Des chantiers de rénovation énergétique seraient engagés ou en cours de planification, selon les informations disponibles sur le site diocésain, mais les détails précis — bâtiments concernés, montants investis, objectifs chiffrés de réduction de consommation — n’ont pas pu être vérifiés de manière indépendante à la date de rédaction de cet article. ⚠️ Ces données restent non confirmées par une source tierce.

Ce qui est documenté : le cadre national existe. Les lieux de culte peuvent mobiliser des aides publiques à la rénovation énergétique, notamment via MaPrimeRénov’, les Certificats d’Économies d’Énergie ou les dispositifs régionaux. En Normandie, la Région et certains EPCI abondent ces dispositifs pour les bâtiments à usage collectif, ce qui inclut théoriquement les édifices religieux affectés au culte. La question du financement reste cependant complexe pour les associations diocésaines, dont les capacités d’ingénierie financière sont variables.

Pour un presbytère de 150 m² mal isolé, le gain annuel après isolation des combles et remplacement d’une chaudière fioul par une pompe à chaleur peut dépasser 40 % sur la facture énergétique — un argument concret dans des structures qui fonctionnent souvent avec des moyens contraints. Les projets de rénovation énergétique en milieu rural suivent généralement les mêmes logiques de priorisation : on commence par l’enveloppe avant de changer le système de chauffage.

La permaculture s’installe sur des terres appartenant au diocèse

Le diocèse de Séez possède ou gère des terres agricoles, une réalité patrimoniale commune dans les diocèses ruraux français héritiers de siècles de donations. Des projets de permaculture seraient en cours de développement sur certaines de ces parcelles, selon l’article source dont le contenu exact n’a pas pu être vérifié indépendamment.

La permaculture, qui repose sur la conception d’agrosystèmes inspirés des écosystèmes naturels, trouve un terrain d’application logique dans ce contexte. Elle mobilise peu d’intrants chimiques, valorise la biodiversité locale et s’adapte à des surfaces de quelques ares comme à plusieurs hectares. Dans l’Orne, plusieurs associations et fermes en agriculture biologique pratiquent déjà des techniques proches, ce qui facilite les échanges de compétences.

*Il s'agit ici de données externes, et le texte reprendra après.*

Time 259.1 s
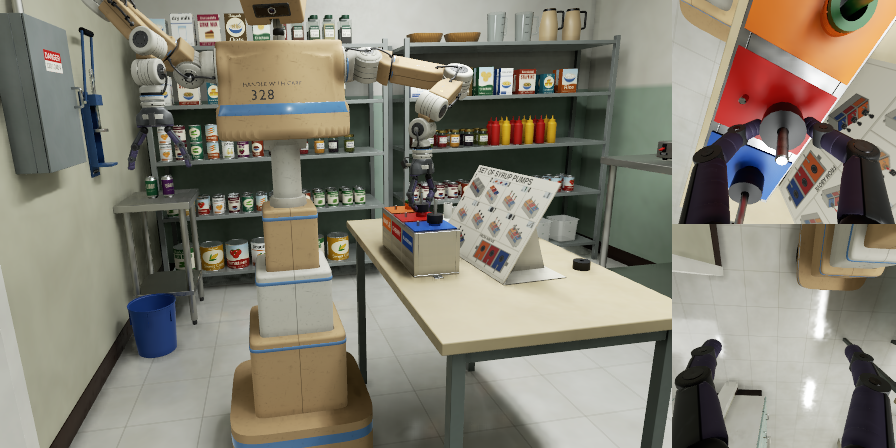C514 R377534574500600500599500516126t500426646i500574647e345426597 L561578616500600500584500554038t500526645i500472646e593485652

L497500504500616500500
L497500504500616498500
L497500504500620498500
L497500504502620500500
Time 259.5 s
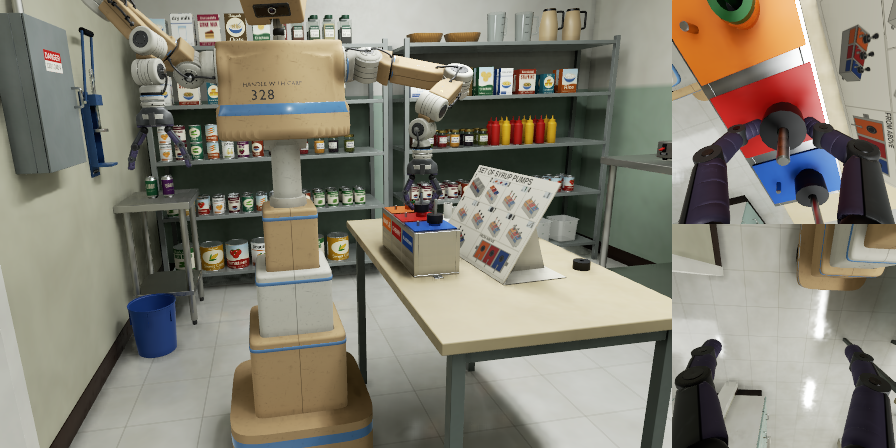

Si les parcelles diocésaines sont mises à disposition d’associations tierces ou exploitées directement par des communautés religieuses — hypothèse plausible au regard d’initiatives similaires dans d’autres diocèses normands — cela créerait un modèle de partenariat entre Église et monde agricole local. La localisation précise des terrains concernés et leur superficie restent à confirmer.

Ce que ce positionnement dit du diocèse dans un territoire rural

L’Orne est l’un des départements les moins densément peuplés de France, avec environ 280 000 habitants sur 6 100 km². L’agriculture y occupe plus de 70 % de la surface, dominée par l’élevage laitier et la production bovine. Les questions de pratiques agricoles, de qualité de l’eau et de maintien du bocage y sont politiquement sensibles et économiquement structurantes.

Dans ce contexte, un diocèse qui prend position sur l’écologie ne parle pas dans le vide. Il s’adresse à des communautés dont une partie vit directement des contraintes et des mutations du monde agricole. L’Église locale dispose d’un levier que n’ont pas les diocèses urbains : un ancrage foncier et une légitimité sociale qui permettent d’initier des projets concrets plutôt que de tenir des discours.

La déprise rurale qui touche certaines communes ornaises — fermetures de commerces, désertification médicale, vieillissement de la population — crée par ailleurs un espace où les initiatives portées par des institutions stables comme l’Église peuvent jouer un rôle de maintien du lien social. Un jardin en permaculture ouvert à la paroisse, une église rénovée qui consomme moitié moins de fioul : ces réalités matérielles pèsent dans des villages où chaque projet compte. Le choix des ressources locales pour le chauffage fait partie des arbitrages que ces communautés examinent aussi, entre autonomie énergétique et sobriété budgétaire.